Оно то и дело настойчиво требовало жидкости. Или лучше кровавого мяса, что вернее прибавит сил. И отдыха.
Завалиться на пару дней в сырой землянке на любимом камне и хорошенько проспаться — самое то.
Кан шагал, как всегда, молча. Белые, как первый снег, зубы стиснуты и губы сжаты в плотную линию. Лишь резцы немного торчали из-под верхней губы, почти как у волка.
Но новый хозяин леса не был волком. Он был человеком.
До той поры, пока его не стали бояться даже волки…
Слух уловил дальний приглушённый шум борьбы. На периферии зрения мелькнула смазанная картина возни в кустах.

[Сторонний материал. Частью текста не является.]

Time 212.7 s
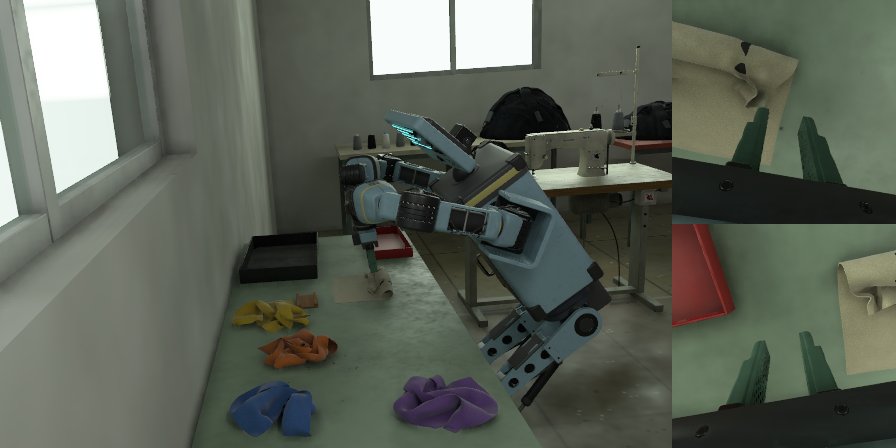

Стоило повернуться и приглядеться сквозь листву, как узрел кровавую битву Бурого медведя с диким кабаном. Бились на смерть — медведь оголодал по весне, а кабан защищал потомство.
Медведь когтистой лапой подранил кабана, тот ярился, стараясь подцепить на клыки или пнуть копытом. Но больше рычал, фыркал, истекая кровью и теряя силы с каждым мгновением. А косолапый близко не подходил, ждал момента, когда добыча совсем ослабеет, чтобы вторым мощным ударом довершить битву и вдоволь полакомится ещё живым тёплым мясом.

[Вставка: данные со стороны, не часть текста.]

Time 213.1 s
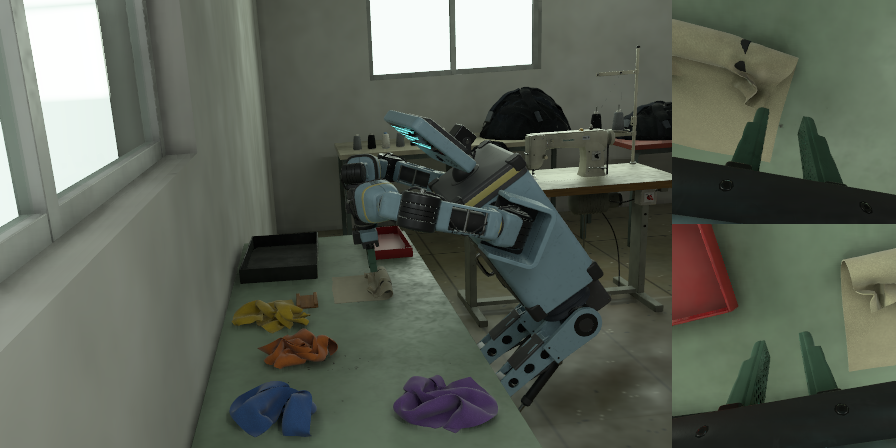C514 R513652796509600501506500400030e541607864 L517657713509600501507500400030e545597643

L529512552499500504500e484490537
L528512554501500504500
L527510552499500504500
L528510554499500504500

Зима была лютой, долгой. Звери проснулись отощавшими, готовыми драться с кем угодно за любую пищу, чтобы набраться сил. Слабые не долго не живут.
Хозяин леса выхватил из-за пояса широкий охотничий нож, затаился за деревом, ожидая развязки — он за зиму потерял сил не меньше, тоже надо восстанавливать.
Медведь, тем временем, молниеносно метнулся к кабанчику — те, кто думают, что медведь неповоротлив и неуклюж, нередко оказываются мертвы. Косолапый быстро настиг жертву и мощной пятерней со смертоносными когтями легко разорвал толстую кожу до кости. Следующим ударом медведь буквально вдавил вепря в землю.
На спине кабана остались глубокие раны, жилы и кости торчали наружу. Кабан захрипел, попытался отползти, оставляя на земле кровавую полосу, но лишь больше разъярил медведя. Запах внутренностей и крови пропитал окрестности, вызвав неподдельный интерес хищников по всей округе. Но как только чуяли рядом с добычей запах медведя, спешили прочь, поджав хвосты. С мохнатым хозяином леса мало кто брался сражаться… Бывшим хозяином.
У того, кого когда-то звали «человеком», было своё мнение.
Нож послушно лёг в ладонь. Бывший человек, уже не таясь, вышел на полянку, где происходила битва. Вышел, чтобы принять полноправное участие.
Медведь лениво повернулся: «Кто там такой смелый?» Пасть угрожающе оскалилась, тяжёлые жёлтые капли упали с клыков, и оглушающий рык прокатился по поляне. Трёхсоткилограммовая туша поднялась вертикально, раскинув передние лапы. Защищает добычу.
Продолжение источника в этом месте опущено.